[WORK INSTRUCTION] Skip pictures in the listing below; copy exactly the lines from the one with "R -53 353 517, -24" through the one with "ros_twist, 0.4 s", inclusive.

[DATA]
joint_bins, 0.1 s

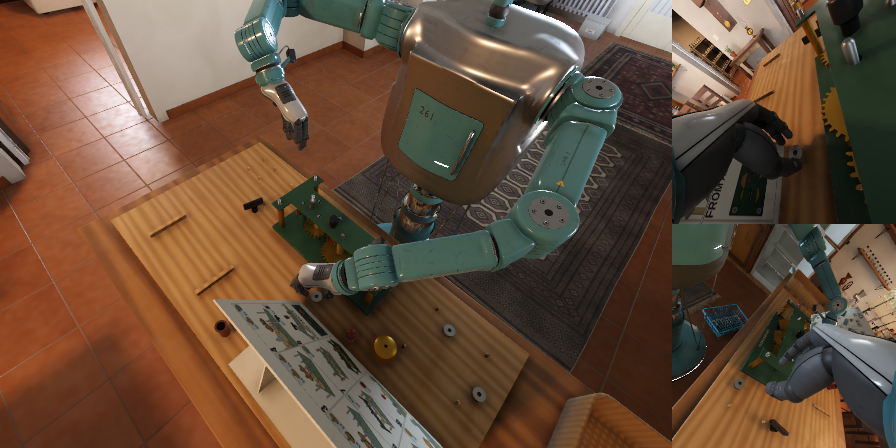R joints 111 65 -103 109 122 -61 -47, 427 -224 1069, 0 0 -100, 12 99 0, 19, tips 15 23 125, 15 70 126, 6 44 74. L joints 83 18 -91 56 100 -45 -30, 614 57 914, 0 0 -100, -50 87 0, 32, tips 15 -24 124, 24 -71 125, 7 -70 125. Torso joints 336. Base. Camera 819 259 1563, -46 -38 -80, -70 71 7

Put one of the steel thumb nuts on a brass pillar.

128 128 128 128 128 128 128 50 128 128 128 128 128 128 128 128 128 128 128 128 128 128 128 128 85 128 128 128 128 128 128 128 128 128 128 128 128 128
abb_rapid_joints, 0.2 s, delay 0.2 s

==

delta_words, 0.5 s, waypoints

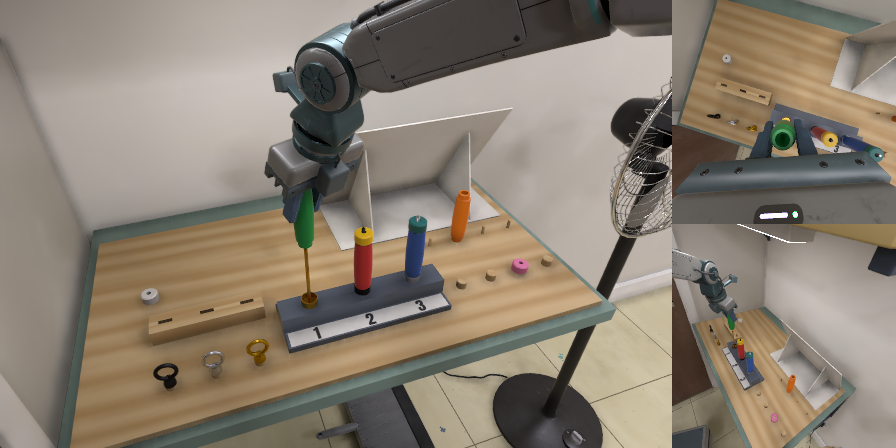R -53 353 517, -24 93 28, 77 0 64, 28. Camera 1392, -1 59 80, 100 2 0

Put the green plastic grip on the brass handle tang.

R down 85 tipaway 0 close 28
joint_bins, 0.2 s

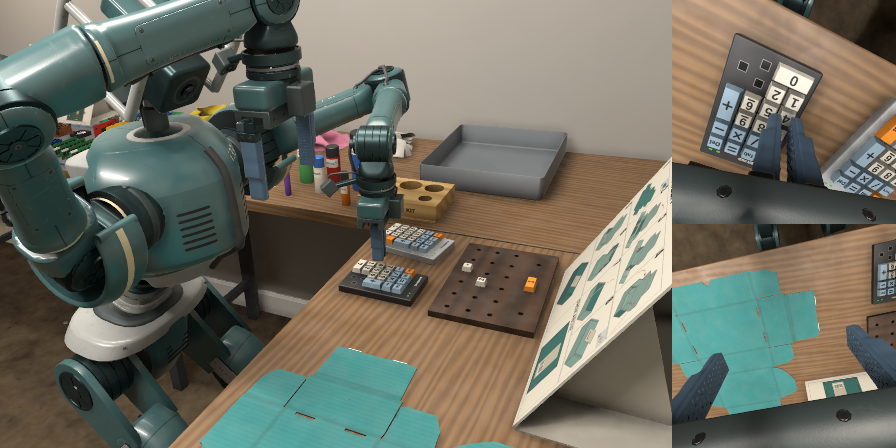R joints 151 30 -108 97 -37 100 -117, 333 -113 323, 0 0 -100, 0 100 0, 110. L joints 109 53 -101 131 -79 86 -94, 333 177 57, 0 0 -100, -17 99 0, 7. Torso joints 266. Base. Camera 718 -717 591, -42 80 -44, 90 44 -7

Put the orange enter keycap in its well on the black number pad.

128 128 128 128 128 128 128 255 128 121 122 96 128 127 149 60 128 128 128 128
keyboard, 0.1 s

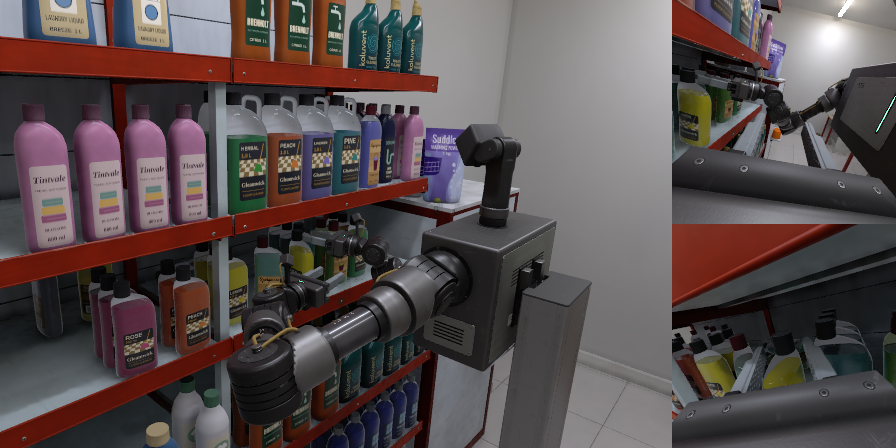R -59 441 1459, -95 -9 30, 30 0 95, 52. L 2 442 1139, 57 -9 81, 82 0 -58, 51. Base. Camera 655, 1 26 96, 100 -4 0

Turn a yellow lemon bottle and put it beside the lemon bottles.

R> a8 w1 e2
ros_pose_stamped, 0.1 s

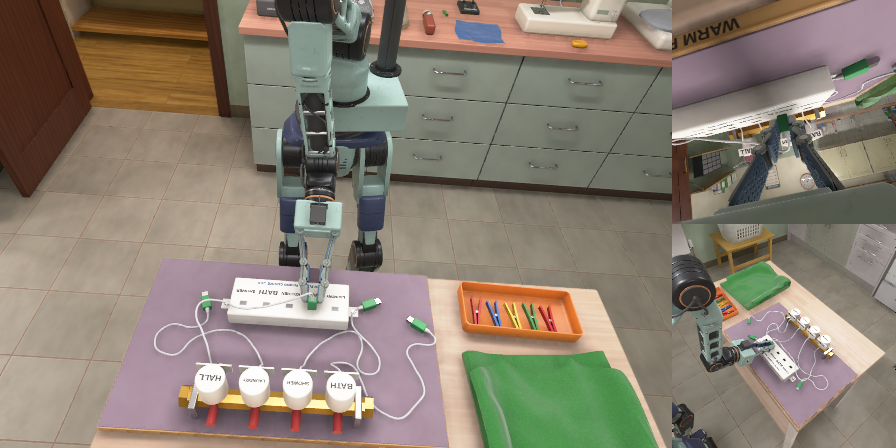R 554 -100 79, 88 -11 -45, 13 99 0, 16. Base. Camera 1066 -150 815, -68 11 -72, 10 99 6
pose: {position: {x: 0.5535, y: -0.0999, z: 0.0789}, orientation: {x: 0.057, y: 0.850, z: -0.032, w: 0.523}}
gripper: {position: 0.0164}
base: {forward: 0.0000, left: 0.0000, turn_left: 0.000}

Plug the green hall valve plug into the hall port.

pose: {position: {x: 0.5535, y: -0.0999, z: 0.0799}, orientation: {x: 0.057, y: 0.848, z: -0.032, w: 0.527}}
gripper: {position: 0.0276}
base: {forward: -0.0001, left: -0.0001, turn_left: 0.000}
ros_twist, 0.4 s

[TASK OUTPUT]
R -53 353 517, -24 93 28, 77 0 64, 28. Camera 1392, -1 59 80, 100 2 0

Put the green plastic grip on the brass handle tang.

R down 85 tipaway 0 close 28
joint_bins, 0.2 s

R joints 151 30 -108 97 -37 100 -117, 333 -113 323, 0 0 -100, 0 100 0, 110. L joints 109 53 -101 131 -79 86 -94, 333 177 57, 0 0 -100, -17 99 0, 7. Torso joints 266. Base. Camera 718 -717 591, -42 80 -44, 90 44 -7

Put the orange enter keycap in its well on the black number pad.

128 128 128 128 128 128 128 255 128 121 122 96 128 127 149 60 128 128 128 128
keyboard, 0.1 s

R -59 441 1459, -95 -9 30, 30 0 95, 52. L 2 442 1139, 57 -9 81, 82 0 -58, 51. Base. Camera 655, 1 26 96, 100 -4 0

Turn a yellow lemon bottle and put it beside the lemon bottles.

R> a8 w1 e2
ros_pose_stamped, 0.1 s

R 554 -100 79, 88 -11 -45, 13 99 0, 16. Base. Camera 1066 -150 815, -68 11 -72, 10 99 6
pose: {position: {x: 0.5535, y: -0.0999, z: 0.0789}, orientation: {x: 0.057, y: 0.850, z: -0.032, w: 0.523}}
gripper: {position: 0.0164}
base: {forward: 0.0000, left: 0.0000, turn_left: 0.000}

Plug the green hall valve plug into the hall port.

pose: {position: {x: 0.5535, y: -0.0999, z: 0.0799}, orientation: {x: 0.057, y: 0.848, z: -0.032, w: 0.527}}
gripper: {position: 0.0276}
base: {forward: -0.0001, left: -0.0001, turn_left: 0.000}
ros_twist, 0.4 s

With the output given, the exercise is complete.